Jackson Mikalic | Head of Business Development
A spot Bitcoin ETF and an Onramp account both give you a way to gain from Bitcoin's price. They are fundamentally different things. A spot Bitcoin ETF gives you a share of a fund that holds Bitcoin. Onramp gives you direct ownership of Bitcoin itself, held in segregated custody titled to you, with the option of Multi-Institution Custody through Onramp Core. Here is an honest head-to-head on which is right for you.
Key Takeaways:
- A spot Bitcoin ETF (BlackRock's IBIT, Fidelity's FBTC, Bitwise's BITB, and others) is the simplest way to get Bitcoin price exposure inside a traditional brokerage or retirement account. You buy a share, it tracks Bitcoin's price, and you never have to think about custody. But you own a fund share, not Bitcoin. You cannot move it on-chain, verify it against the blockchain, self-custody it, or use it as actual Bitcoin.

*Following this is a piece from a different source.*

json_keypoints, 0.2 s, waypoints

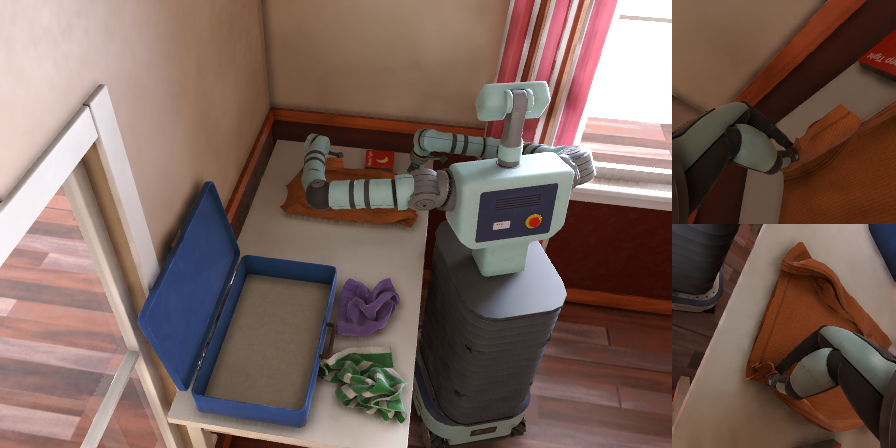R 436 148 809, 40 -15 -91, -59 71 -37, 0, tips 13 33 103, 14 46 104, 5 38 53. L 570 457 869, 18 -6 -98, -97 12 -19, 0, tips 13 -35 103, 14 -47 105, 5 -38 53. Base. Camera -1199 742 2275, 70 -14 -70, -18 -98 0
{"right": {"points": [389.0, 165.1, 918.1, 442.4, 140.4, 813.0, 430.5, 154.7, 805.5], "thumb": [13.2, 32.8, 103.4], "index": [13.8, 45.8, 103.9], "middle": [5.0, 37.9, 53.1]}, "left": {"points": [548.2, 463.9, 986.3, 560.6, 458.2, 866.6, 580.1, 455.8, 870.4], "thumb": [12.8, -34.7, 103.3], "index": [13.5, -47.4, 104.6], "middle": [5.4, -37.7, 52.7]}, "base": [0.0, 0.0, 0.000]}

- Onramp gives you direct ownership of real Bitcoin in a segregated on-chain vault titled to you. Direct ownership starts at the free Onramp Finance tier (custodied at BitGo Trust, a regulated qualified custodian). Through Onramp Core, your Bitcoin is protected by Multi-Institution Custody, where three independent regulated institutions each hold one key in a 2-of-3 structure, and no single institution can move it unilaterally.
- Two structural points favor direct ownership for holders who care about them. First, custody concentration: Coinbase Custody is the custodian for the majority of the US spot Bitcoin ETF complex, a single point of custody for a large share of institutional Bitcoin. Second, regulatory structure: spot Bitcoin ETFs are commodity trusts registered under the Securities Act of 1933; they do not carry the Investment Company Act of 1940 protections that apply to traditional mutual funds and index ETFs.
- The right choice depends on what you want Bitcoin to be. If you want simple price exposure inside your existing brokerage account and never intend to hold, move, or pass on actual Bitcoin, a spot ETF is a reasonable product. If you want to own real Bitcoin, verify it on-chain, borrow against it, pass it to heirs cleanly, and hold it in a custody structure where no single party can fail catastrophically, Onramp is the more capable choice.
The Fundamental Difference
A spot Bitcoin ETF is a fund. You buy shares of it, and the fund holds Bitcoin on behalf of all its shareholders. Your share entitles you to a proportional economic interest in the fund's Bitcoin, but you do not own any specific Bitcoin, and you cannot take possession of it. What you own is a security that tracks Bitcoin's price.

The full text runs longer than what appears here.